Rolex Awards call for more participation from Oman

Rebecca Irvin, the head of the Rolex Awards for Enterprise, (www.rolexawards.com) one of the world’s most respected philanthropic programmes, applauded Oman’s initiatives in environment, heritage conservation; called the country a role model in the Gulf, and encouraged greater participation from Omani individuals and organizations,  in the 32-year-old programme.
“Oman is home to many outstanding endeavours in culture and heritage preservation and environmental conservation, and is certainly a model in the Gulf,” Irvin said at a media briefing in Muscat recently. “It is particularly encouraging to see so many young Omani nationals involved at the grassroots level.
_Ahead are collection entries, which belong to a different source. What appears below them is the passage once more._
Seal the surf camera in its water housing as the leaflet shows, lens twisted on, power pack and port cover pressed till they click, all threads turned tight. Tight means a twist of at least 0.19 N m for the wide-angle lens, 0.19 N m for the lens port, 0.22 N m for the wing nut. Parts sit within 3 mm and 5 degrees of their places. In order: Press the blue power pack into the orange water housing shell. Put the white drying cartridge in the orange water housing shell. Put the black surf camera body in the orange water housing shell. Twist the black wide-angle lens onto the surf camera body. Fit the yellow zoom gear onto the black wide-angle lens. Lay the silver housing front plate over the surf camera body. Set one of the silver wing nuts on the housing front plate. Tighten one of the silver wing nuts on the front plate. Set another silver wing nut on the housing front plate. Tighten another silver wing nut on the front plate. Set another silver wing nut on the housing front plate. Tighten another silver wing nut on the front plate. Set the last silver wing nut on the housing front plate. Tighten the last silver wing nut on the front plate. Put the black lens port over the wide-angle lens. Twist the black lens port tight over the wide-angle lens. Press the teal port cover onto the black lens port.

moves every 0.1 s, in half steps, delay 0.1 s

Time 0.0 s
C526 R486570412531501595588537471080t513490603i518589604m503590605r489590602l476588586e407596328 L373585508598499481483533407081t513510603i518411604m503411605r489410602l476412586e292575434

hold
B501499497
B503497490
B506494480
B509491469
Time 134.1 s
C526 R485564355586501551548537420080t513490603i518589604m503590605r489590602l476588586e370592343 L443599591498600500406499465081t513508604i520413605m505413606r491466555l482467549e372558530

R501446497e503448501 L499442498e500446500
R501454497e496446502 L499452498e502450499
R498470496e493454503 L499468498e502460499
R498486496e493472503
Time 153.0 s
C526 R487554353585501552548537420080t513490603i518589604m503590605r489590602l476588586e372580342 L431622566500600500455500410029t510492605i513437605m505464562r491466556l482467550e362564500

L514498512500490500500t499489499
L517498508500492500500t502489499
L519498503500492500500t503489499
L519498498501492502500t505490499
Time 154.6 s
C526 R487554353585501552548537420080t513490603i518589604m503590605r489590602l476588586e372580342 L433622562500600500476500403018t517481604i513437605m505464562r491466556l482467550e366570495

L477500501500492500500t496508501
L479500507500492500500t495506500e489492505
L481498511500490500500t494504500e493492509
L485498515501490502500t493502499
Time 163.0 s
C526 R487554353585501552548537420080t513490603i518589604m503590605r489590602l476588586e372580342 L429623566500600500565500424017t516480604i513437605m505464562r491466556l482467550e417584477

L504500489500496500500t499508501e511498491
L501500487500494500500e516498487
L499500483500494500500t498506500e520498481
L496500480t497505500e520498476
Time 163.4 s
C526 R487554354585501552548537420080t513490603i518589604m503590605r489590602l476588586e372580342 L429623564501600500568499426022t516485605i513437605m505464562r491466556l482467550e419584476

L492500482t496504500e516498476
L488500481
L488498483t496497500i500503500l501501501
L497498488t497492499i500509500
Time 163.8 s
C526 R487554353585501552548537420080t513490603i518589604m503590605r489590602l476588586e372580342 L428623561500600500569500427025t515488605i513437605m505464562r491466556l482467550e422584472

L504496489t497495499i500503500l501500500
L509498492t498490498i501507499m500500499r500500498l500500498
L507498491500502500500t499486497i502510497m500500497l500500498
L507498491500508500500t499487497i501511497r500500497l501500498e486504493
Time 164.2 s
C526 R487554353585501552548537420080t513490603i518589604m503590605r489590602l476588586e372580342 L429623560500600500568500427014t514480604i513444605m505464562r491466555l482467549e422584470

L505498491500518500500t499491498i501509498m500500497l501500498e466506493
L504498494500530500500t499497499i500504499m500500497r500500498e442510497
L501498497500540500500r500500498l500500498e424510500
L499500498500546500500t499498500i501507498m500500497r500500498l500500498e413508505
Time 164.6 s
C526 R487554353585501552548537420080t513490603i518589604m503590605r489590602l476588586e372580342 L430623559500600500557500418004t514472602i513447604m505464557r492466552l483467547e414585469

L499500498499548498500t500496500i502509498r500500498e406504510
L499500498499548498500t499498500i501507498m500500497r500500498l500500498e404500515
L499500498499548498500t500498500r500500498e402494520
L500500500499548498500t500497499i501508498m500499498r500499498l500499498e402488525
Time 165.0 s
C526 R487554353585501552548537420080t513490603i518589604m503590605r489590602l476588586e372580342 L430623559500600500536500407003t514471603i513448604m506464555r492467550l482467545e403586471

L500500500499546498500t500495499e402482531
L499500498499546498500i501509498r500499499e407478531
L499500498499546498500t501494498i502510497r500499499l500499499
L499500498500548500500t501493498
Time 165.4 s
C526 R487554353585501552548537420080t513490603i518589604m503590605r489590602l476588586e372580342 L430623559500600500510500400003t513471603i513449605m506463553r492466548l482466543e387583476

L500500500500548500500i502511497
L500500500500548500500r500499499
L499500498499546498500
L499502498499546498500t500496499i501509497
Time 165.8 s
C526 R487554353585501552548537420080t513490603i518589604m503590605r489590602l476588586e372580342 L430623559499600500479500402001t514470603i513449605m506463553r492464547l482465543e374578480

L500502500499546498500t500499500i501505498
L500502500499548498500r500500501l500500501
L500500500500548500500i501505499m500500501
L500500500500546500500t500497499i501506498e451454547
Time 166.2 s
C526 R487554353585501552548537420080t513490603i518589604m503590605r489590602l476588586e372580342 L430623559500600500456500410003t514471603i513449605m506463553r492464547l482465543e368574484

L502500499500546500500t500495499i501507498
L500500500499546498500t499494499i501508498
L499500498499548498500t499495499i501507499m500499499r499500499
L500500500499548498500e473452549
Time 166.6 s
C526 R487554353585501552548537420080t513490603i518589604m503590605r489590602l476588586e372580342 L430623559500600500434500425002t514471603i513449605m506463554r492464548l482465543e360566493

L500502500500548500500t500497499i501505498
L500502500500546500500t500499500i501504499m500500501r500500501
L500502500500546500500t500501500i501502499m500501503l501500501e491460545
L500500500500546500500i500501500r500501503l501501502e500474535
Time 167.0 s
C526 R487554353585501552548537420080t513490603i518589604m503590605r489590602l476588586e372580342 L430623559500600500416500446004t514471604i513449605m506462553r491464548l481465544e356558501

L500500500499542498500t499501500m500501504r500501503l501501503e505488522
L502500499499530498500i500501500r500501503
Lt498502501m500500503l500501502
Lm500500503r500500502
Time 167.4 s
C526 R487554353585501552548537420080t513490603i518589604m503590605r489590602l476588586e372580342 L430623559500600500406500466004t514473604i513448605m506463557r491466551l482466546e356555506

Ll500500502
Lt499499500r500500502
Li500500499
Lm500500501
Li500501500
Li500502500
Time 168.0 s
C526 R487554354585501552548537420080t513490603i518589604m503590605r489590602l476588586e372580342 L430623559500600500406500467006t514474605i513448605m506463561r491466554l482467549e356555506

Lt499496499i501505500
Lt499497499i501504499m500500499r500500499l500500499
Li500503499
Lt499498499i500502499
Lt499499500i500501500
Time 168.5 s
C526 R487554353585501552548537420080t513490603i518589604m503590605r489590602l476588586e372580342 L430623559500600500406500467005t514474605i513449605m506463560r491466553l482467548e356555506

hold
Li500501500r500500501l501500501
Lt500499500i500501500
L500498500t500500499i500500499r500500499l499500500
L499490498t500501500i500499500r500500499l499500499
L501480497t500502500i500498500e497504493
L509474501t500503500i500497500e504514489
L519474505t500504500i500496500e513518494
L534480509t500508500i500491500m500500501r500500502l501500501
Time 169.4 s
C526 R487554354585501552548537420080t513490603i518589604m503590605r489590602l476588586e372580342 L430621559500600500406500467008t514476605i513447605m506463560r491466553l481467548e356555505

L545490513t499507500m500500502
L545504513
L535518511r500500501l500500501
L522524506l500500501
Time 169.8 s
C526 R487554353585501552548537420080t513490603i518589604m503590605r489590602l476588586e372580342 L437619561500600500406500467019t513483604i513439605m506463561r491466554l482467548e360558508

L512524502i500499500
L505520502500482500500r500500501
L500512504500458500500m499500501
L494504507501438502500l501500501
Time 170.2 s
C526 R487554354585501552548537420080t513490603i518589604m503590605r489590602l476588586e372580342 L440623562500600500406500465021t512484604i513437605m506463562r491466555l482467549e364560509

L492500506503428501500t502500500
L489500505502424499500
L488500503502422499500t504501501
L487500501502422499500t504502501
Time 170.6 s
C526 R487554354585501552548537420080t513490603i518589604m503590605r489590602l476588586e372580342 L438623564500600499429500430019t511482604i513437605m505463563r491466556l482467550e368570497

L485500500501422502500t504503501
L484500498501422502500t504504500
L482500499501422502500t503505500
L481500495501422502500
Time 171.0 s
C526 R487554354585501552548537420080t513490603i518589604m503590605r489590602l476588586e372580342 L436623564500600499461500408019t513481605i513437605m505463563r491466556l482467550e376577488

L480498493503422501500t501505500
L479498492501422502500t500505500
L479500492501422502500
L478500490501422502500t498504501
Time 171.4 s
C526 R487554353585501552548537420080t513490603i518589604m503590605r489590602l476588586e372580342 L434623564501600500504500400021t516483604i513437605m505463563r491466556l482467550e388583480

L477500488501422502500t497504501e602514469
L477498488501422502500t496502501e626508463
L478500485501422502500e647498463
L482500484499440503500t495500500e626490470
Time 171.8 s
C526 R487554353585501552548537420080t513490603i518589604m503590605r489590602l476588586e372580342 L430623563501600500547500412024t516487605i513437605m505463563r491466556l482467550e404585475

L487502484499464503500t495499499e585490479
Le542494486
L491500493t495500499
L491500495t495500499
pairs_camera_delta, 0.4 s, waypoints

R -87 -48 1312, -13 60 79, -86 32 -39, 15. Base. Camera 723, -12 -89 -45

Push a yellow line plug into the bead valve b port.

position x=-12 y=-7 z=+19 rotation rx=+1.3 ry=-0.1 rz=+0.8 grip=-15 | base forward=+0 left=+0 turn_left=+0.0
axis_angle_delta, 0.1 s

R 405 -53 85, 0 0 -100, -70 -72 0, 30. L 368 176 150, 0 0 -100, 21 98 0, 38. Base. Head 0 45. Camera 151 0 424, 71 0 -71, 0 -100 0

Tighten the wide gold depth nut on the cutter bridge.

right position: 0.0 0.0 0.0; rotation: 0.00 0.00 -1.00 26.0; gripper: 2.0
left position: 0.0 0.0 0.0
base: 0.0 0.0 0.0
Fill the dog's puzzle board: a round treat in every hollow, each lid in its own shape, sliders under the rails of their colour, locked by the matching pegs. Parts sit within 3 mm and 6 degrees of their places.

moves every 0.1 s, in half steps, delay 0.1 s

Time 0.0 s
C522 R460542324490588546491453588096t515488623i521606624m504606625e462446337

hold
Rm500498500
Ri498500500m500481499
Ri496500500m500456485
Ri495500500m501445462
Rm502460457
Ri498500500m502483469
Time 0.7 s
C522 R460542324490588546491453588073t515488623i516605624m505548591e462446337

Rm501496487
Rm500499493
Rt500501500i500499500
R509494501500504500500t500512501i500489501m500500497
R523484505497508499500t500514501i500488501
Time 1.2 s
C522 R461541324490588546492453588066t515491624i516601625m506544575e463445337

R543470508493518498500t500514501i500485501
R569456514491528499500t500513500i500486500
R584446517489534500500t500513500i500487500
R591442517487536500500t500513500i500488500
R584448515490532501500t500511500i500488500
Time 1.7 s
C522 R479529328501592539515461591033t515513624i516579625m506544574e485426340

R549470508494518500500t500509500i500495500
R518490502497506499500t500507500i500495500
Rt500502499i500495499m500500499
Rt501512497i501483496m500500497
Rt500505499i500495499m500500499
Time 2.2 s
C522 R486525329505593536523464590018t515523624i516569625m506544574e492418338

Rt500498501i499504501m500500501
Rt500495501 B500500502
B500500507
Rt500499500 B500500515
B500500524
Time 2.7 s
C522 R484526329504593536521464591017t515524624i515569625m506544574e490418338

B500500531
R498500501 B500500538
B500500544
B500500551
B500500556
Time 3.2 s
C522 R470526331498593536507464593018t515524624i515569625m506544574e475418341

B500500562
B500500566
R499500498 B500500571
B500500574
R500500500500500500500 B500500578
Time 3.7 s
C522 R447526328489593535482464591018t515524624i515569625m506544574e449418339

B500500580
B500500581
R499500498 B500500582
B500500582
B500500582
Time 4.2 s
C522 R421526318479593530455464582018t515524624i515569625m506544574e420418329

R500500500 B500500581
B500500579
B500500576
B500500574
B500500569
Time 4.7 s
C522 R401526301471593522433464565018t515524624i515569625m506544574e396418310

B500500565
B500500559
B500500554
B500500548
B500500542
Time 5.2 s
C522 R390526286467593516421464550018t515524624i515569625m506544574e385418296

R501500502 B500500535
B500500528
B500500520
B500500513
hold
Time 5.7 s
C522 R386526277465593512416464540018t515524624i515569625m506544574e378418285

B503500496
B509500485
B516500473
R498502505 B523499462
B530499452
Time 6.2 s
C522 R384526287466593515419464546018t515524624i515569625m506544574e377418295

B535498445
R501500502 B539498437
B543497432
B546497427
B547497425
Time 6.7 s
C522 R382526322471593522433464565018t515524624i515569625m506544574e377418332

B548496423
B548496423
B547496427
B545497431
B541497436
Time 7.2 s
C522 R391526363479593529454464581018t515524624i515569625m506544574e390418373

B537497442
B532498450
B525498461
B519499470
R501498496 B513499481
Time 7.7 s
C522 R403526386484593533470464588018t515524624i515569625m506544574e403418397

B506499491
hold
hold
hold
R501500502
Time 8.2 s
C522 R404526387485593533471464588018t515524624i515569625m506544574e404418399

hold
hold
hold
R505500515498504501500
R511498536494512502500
We are confident that the rest of the world wants to hear these stories of progress, enterprise and innovation, and we are here today to actively encourage more participation from Oman in future editions of the Rolex Awards.”

For the past three decades, the Rolex Awards have assisted men and women around the world who are quietly advancing human knowledge and well-being through pioneering work in five broad areas: science and medicine, technology and innovation, exploration and discovery, the environment, and cultural heritage.

The Rolex Awards for Enterprise were initiated by the late André J. Heiniger, former chairman of Rolex, in 1976 to commemorate the 50th anniversary of one of the company’s greatest technical achievements, the waterproof Oyster chronometer, and to encourage human endeavour.

The Awards provide financial assistance to people embarking on new ventures or pursuing ongoing projects, individuals who typically work outside the mainstream and often have no access to traditional funding sources.

The Awards typically receive between 1,500 and 2,000 entries from more than 100 countries per series; the Middle East and North Africa nations have historically yielded the fewest applicants.

Last year, Irvin explained, Rolex of Geneva chose to focus special attention on the MENA countries, reaching out to governments, NGOs, academia and individuals across the region. A decision was also made to hold the Rolex Awards global prize-giving ceremony in the Middle East for the first time, in Dubai on November 18, 2008.

The outreach efforts drew 138 applications from the Gulf, Levant and North Africa, a 294 per cent increase in the region over previous years. Only two of those applications came from Oman.

“With all that we have seen and learned about Oman, its priorities and the strong, valuable projects under way around the country, we are confident that future editions of the Rolex Awards will better reflect the level and quality of activity here,” Irvin added.